Community members unearth artifacts for museums’ collection

February 21, 2012

By Christina Lords

Mary Scott was looking for stock at a yard or estate sale when she found it.

As a local antique dealer and Issaquah History Museums volunteer, she knew there was more to the old 16-by-16-by-26 inch wooden box on wheels than what probably met the eye.

And while officials with the museums are still trying to figure out the technical term for it, for now it’s been dubbed the hot box — a contraption meant to keep large amounts of food warm while it’s transported en masse to railroad workers or loggers at mealtimes. It is thought to have been used between 1890 and 1920.

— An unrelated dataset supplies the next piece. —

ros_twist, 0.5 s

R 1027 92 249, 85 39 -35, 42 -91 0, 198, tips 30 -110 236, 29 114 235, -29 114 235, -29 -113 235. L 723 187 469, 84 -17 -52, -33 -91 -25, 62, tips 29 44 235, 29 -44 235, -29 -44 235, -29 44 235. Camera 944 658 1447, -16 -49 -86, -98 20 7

Scott joined more than 40 other donors in 2011 to bring in artifacts and photographs that help piece together Issaquah’s rich history one item at a time. Items donated to the organizations must, first and foremost, be linked to Issaquah, and they must also have unique appeal.

While the hot box is the second thermal box in the collection, the organization decided to keep it because of how uncommon they are and how complete this one is, said Collections Manager Julie Hunter.

“This is a rather unusual item, and it’s interesting to me that it’s the second one that we’ve acquired,” she said. “I think that says a lot about how much lumbering and railroad work was done in this area.”

Items like the hot box offer a window into the everyday life of people of the past, she said.

“They were manufactured specifically to make large quantities of food hot and moveable,” she said. “You have a series of tins here, almost like oversized bento boxes. You would put hot water or hot coals underneath the bottom grid to keep things warm.”

The museums’ collection is now home to 2011’s oldest donated piece — a violin with its case that belonged Thomas Jefferson Cherry, one of Issaquah’s earliest settlers, who came to this valley in the 1860s.

The museums also received a donation that was originally part of the first St. Joseph Catholic Church erected in 1896 on Mill Street, or modern day Issaquah’s Sunset Way.

In 1964, construction of a new church began on Mountain View Boulevard, and Mass was first held there March 7, 1965.

But in the meantime, the original church building had fallen into disrepair.

Museums Executive Director Erica Maniez said some of the churchgoers at the time recall grass growing up through the floorboards of the old church.

The original church’s high altar, carefully stored by Bill and Eleanor Somsak for nearly 50 years, was donated to the museums in 2011 on their behalf by their son Jeff Somsak.

The high altar will soon find a new home on display at the Issaquah Train Depot.

The collection also picked up present-day items this year that will certainly hold historical significance later, such as the promotional materials from Swedish/Issaquah’s opening in 2011.